As people continued to love and reach out to us, we heard the same question: "What can we do to help?" We SO appreciated the hearts of those asking us this question; they truly wanted to help, but I often thought to myself,"How am I to respond to a question like this?" All of my answers seemed so shallow and pointless. What we wanted most was for our daughter to be alive and well with us on this earth. But that was not an option. Nothing would replace our Aliyah Joy. 


But yet the question continued to come before us even though we did not have a good answer for it. How COULD others help? 


And then an idea was stirred within us....... What if the individuals who wanted to help could sow into a Kingdom-minded cause that would stand for LIFE in our Aliyah's honor?  It would not bring Aliyah back to us in this life, but it would give her a legacy here on this earth that she never had the chance or privilege of leaving behind. Her small life could still have SIGNIFICANT IMPACT on the lives of others for the Kingdom. THIS was how others could help us! They could HELP to be apart of God's redeeming plan for Aliyah's life!


Rod and I began looking for a ministry to support in Aliyah's honor. There were so many amazing options out there.  Which one would God lead us to? Should we dig a well to provide a poor village with water? Should we give monthly support to children in poverty so that they had the privilege of attending school and receiving basic medical care? Should we support other families in our area who also received a terminal diagnosis for their baby? None of these options seemed quite right.


I still remember where I was standing when Rod and I first talked about the option. It felt PERFECT; a completely DIVINE connection. We knew we could not have come up with something like this on our own! It had to be God connection! Only He could orchestrate a plan of REDEMPTION like this! As we took time to pray about it, we felt a peace and confirmation in our hearts that this was part of the plan that He had for us! 


My uncle and aunt, Steve and Darla Kruse, were supporting a Christian pregnancy center in Kampala, Uganda through their ministry in Ohio, KAMInternational. We loved the heart of this pregnancy center that they were supporting which is named "The Comforter's Center." 

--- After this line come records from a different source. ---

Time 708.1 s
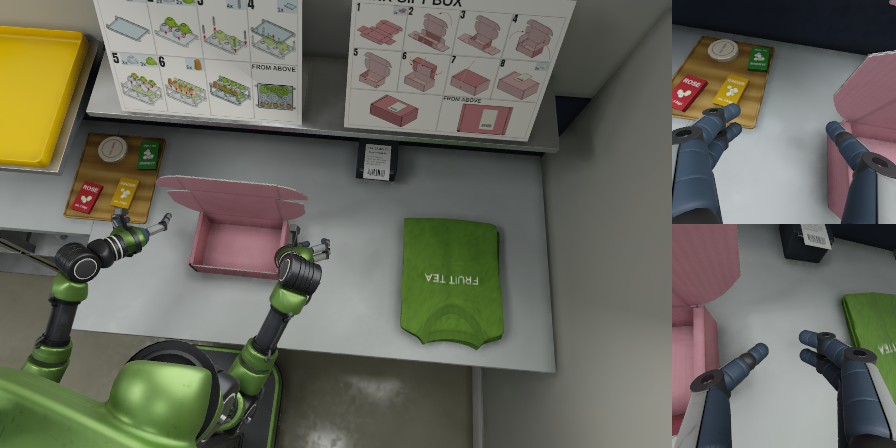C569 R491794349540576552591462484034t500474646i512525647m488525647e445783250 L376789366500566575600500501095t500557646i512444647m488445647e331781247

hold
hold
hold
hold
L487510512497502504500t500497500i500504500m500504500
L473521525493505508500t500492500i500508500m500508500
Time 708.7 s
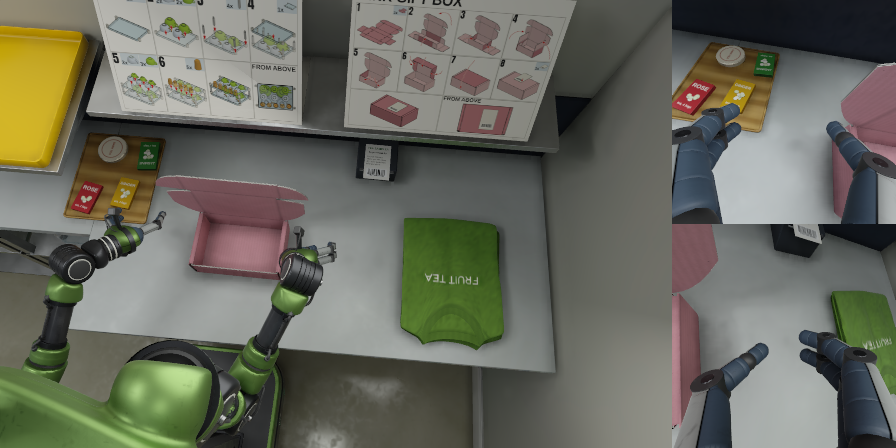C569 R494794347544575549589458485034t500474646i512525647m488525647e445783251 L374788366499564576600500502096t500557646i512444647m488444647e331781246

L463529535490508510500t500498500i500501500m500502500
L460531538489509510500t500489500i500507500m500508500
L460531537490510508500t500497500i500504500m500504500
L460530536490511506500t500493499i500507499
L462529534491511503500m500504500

The Comforter's Center, which was started by a woman who survived her own mother's attempt to abort her, upholds the sanctity of human life in the Kampala community by supporting women, men, and their families who are facing an unplanned pregnancy. The center offers spiritual, physical and emotional support through education, biblical counseling, pregnancy kits, baby supplies, and the sharing of the gospel. We were so excited to help The Comforter's Center stand for the LIFE of the unborn in Aliyah's honor. What an awesome tribute to our daughter!

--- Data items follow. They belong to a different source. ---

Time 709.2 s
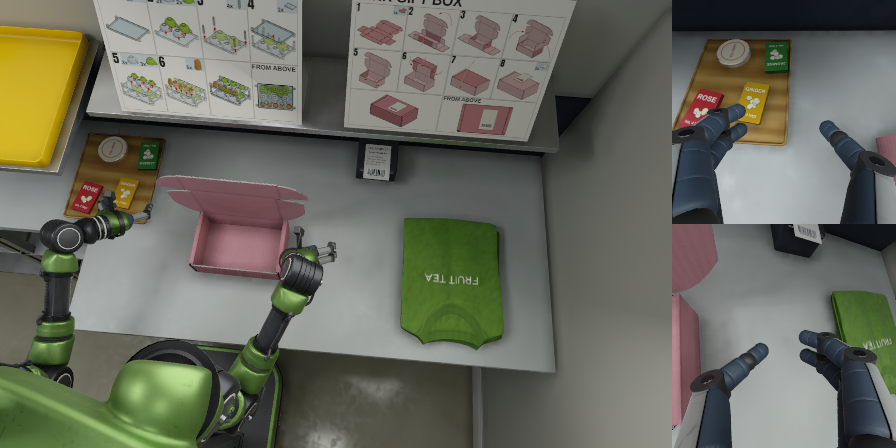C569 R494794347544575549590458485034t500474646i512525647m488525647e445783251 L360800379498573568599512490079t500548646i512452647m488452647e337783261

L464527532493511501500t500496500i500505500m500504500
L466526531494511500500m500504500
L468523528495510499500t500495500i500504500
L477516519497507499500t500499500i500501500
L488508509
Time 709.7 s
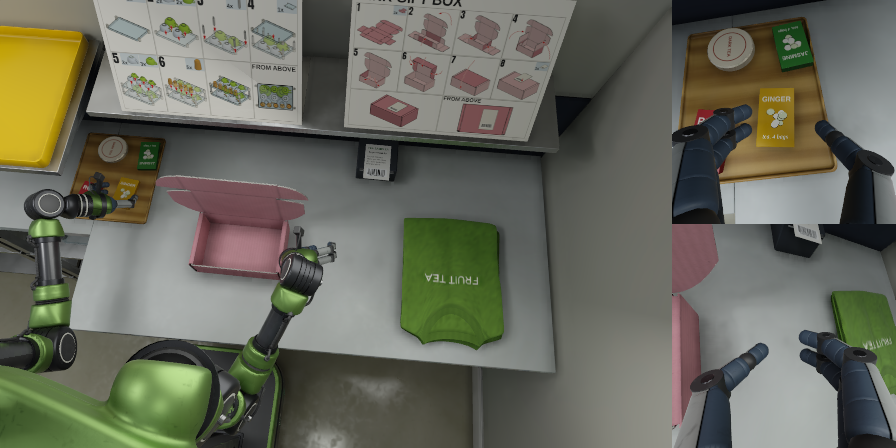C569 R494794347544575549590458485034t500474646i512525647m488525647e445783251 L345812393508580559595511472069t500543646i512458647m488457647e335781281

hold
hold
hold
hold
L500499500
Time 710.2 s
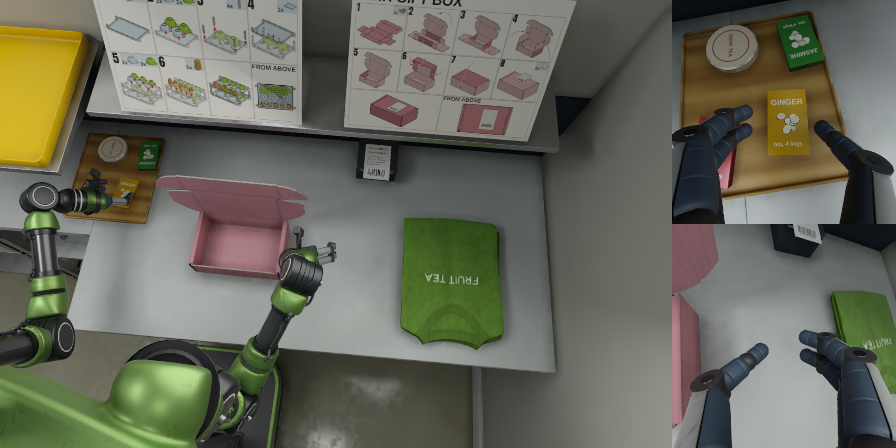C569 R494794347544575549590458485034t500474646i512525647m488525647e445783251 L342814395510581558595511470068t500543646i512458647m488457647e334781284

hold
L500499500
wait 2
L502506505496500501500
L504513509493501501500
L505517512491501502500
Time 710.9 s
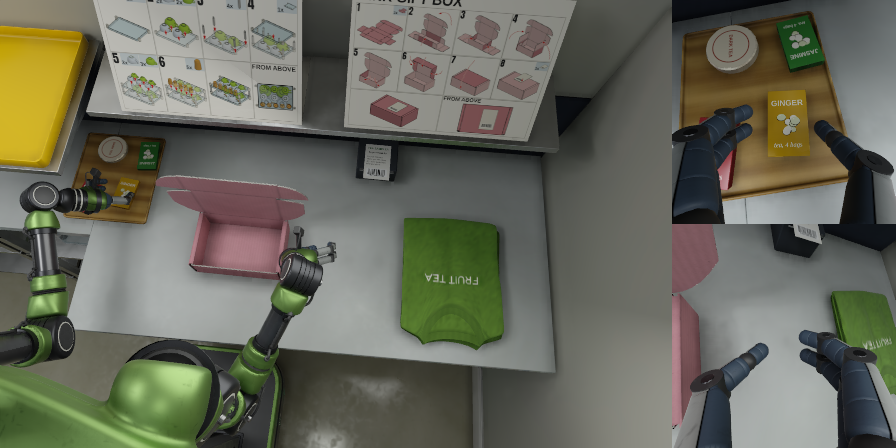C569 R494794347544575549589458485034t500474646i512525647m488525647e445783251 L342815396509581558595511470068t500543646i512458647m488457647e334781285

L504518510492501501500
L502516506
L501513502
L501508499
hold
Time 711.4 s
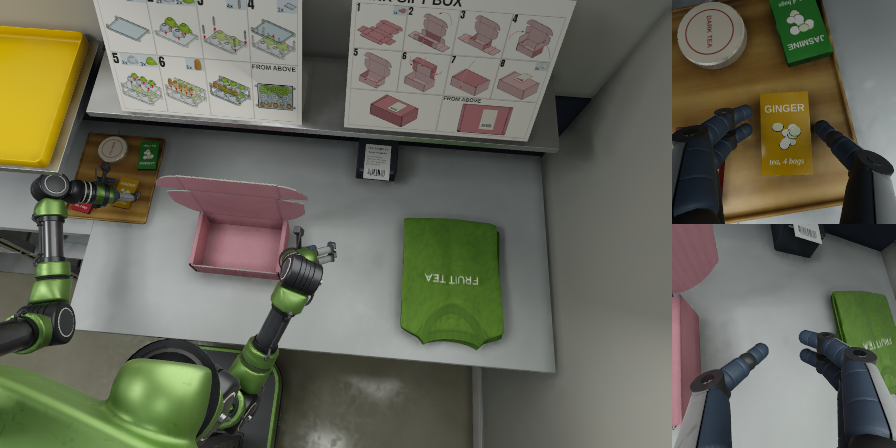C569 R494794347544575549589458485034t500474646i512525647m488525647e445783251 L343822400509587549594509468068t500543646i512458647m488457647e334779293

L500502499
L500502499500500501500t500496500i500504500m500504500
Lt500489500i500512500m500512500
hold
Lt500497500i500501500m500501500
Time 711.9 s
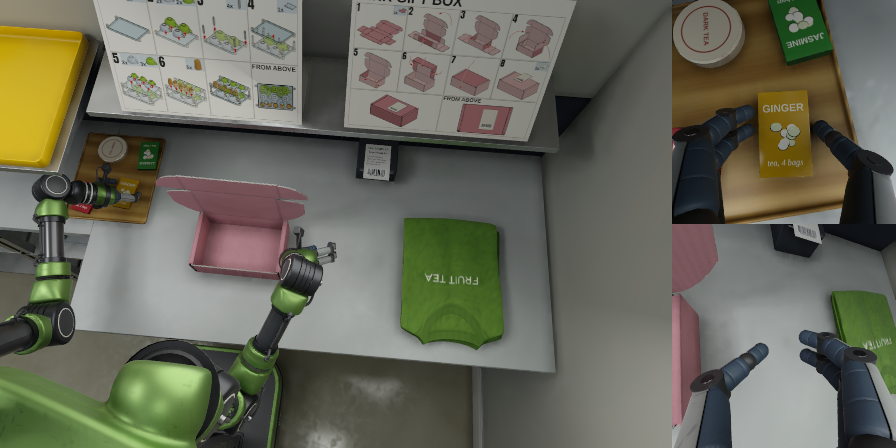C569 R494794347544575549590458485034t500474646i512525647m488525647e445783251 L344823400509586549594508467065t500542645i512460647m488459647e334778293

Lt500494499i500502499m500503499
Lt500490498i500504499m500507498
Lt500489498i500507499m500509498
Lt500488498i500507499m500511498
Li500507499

We began spreading the word and collected a little over $1,000.00 in Aliyah's honor from family and friends. We gave the money to Steve and Darla who were planning to visit The Comforter's Center in January of 2011 during a missions trip. And then God entered into the situation once again showing His faithfulness in a very beautiful and surprising way!



Monday, September 29, 2014

The Aftermath

Journal Entry from November 17, 2010:

Dear Father,

We do not understand why Aliyah was not healed. As we entered the hospital the day before Aliyah's birthday, we would have put a million dollars down that she was healed.

We had close to 30 people receive words of knowledge, visions, and dreams all having to do with Aliyah's healing. You even sent an angel to encourage me!! Before Aliyah was born, Rod and I talked about what Aliyah's testimony of healing would look like and how many people it might reach. What would it be like to BAFFLE the medical community?!?! We were ready for a powerful testimony of Your healing touch upon our daughter's life!! But, she was not healed on this side of Heaven as we and many others had contended for......

Many people expected Rod and I to feel angry at You in the aftermath of losing Aliyah, in fact we were warned from the very beginning that this was the "type of situation that people can lose their faith over." But the crazy thing is that neither of us have experienced this. You have completely shielded us from the path of bitterness, resentment, unbelief, and hardening of our hearts towards You. You came into our situation and showed up in such supernatural and miraculous ways and THIS protected us through the past six months and protects us EVEN NOW as we face the reality that Aliyah will never be apart of our earthly family. Your GRACE and STRENGTH are ALWAYS enough. No matter what we face. We are forever changed by the life of our sweet Aliyah Joy and I know more now than ever before that You are for us, not against us. And that revelation in and of itself is such an amazing gift.   

Thursday, May 15, 2014

Wednesday, May 14, 2014

A Letter to My Daughter




My letter to Aliyah that was read at her celebration service:

November 7, 2010

My Dear Aliyah Joy,                                              

What a journey it has been baby girl! Over the past week, I attempted to sit down numerous times to write out this letter to you. However, each time I felt overwhelmed by the blank page and all the thoughts that I wanted to share. After the third or fourth attempt to compose my words, I realized that I would never be able to capture everything that I wanted to say to you in one letter. So, know that the words I have chosen to say today, only partly convey all that I’m feeling and my love towards you.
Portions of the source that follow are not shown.